I have been giving the foregoing paragraph from Bishop Asbury's writings so that the reader can form an estimate of the man. Comments are of no value compared to the actual words used by a historical character.

That word antinomian is a fearless criticism levelled against the older churches of that date and especially the Prebyterian doctrine of justification by faith and not by works, which must be admitted has led to abuses by those who sought excuses to break the ten commandments. There is probably more danger of antinomianism now than ever in these days of easy faith and loose morals. What the world needs is righteousness.

Of all the records that the Bishop left, the most severe stricture is on Morgantown, today the university city of West Virginia, the most strict temperance town, and the place where the Methodists reign supreme. Asbury said:

I had a lifeless, disorderly people to hear me at Morgantown to whom I preached. It is a matter of grief to behold the excesses, particularly in drinking, which abounds here.

Faithful are the wounds of a friend. Open rebuke. Perhaps the publication of this criticism over a hundred years ago has had something to do with the regeneration of that fair city.

In 1792, in May, the Bishop attended a conference at Lewisburg, and from there he went through Randolph and Barbour Counties, on to Uniontown, Pennsylvania.

In May, 1796, the Bishop made another trip from Lewisburg by the way of Marlinton, to Morgantown. On these two last trips he seems to have tried the trail over the Elk Mountain and down the Old Field Fork of Elk to the waters of the Monongahela. The same problem confronts the traveller today as he switches from the Elk route, to the Clover Creek gap, and to the road over Cheat, complaining about them all.

There is no question that the work on the frontier as begun by Asbury has never been neglected for an instant to this day. Doddridge, the historian, refers to them as evangelical preachers who never failed to visit each wilderness settlement to collect the pioneers into societies for the worship of God.
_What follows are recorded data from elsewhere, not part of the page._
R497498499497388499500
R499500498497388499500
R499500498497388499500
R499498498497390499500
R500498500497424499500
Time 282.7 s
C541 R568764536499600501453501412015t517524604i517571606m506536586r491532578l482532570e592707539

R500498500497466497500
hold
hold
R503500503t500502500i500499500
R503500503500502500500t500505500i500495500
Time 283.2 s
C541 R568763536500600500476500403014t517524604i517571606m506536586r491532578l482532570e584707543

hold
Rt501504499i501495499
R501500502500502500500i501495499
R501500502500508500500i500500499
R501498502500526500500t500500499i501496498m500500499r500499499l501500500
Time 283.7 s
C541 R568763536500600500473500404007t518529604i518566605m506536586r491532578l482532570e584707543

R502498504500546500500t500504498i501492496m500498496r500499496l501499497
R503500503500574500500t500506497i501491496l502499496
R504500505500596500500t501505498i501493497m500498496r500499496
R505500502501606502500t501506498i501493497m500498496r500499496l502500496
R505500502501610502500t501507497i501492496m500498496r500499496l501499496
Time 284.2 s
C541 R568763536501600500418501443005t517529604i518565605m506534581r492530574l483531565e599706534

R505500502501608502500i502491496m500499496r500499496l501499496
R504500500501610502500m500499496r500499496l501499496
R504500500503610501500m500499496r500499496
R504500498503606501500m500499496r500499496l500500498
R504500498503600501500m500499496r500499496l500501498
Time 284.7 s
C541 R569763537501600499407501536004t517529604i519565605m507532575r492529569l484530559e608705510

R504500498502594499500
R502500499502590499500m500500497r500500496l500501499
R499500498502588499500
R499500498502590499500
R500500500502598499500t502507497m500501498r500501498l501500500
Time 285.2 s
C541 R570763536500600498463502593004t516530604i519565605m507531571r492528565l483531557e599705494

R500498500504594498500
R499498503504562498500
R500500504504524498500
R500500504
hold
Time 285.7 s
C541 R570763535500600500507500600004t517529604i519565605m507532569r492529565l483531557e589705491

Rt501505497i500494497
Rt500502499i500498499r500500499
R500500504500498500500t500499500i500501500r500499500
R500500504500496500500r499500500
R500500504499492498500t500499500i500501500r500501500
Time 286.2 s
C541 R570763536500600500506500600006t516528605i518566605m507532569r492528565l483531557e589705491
Among the first preachers of the Methodist church was the Rev. J.J. Jacob who married the widow of Col. Michael Cresap. Their son was governor of West Virginia.

Rev. John Cooper, Rev. Samuel Breeze, Rev. Peter Moriarty, Rev. John Robert Ayers, Rev. Stephen Deakin, and Rev. William Phoebus were among the Methodist ministers of the seventeen eighties, when civilization was getting such a strong foot hold in central West Virginia. Sixty dollars a year was considered a good salary for a minister then.

One of the early preachers was the Rev. Asa Shinn, of Marion County, who founded the Methodist Protestant church. In 1804, Rev. Asa Shinn rode the Guyandotte circuit, succeeding the Rev. William Steele.

Rev. Henry Smith in the year 1794 had a circuit that took in the country between Morgantown and the head of the West Fork and Hackers Valley. This minister left an autobiography in which his work in the mountains is described in detail. And by the way, one of the oldest settlers on this river was Edmund West and that probably accounts for the name of the river.

Mr. Smith relates that he preached at the house of Stortze's on the headwaters of the West Fork and that while the meeting was being held that a young man interrupted the services with the news that the body of a young woman who had been killed and scalped by the Indians had been found in the woods.

Checking up on that incident, I find that Withers says that at this place in July, 1794, that a party of six Indians came to the house of John Runyon and captured his daughter and took her twelve miles into the wilderness and there killed and scalped her. It was almost the last of the Indian tragedies in West Virginia.

Bishop Asbury builded better than he knew. He was not a happy man, but he was a busy and useful one, and people are just beginning to realize what a tremendous work he accomplished by his devotion and perseverence. He is probably the greatest evangelist of all times and places. And his statue looks down each day on an endless line of Antinomians.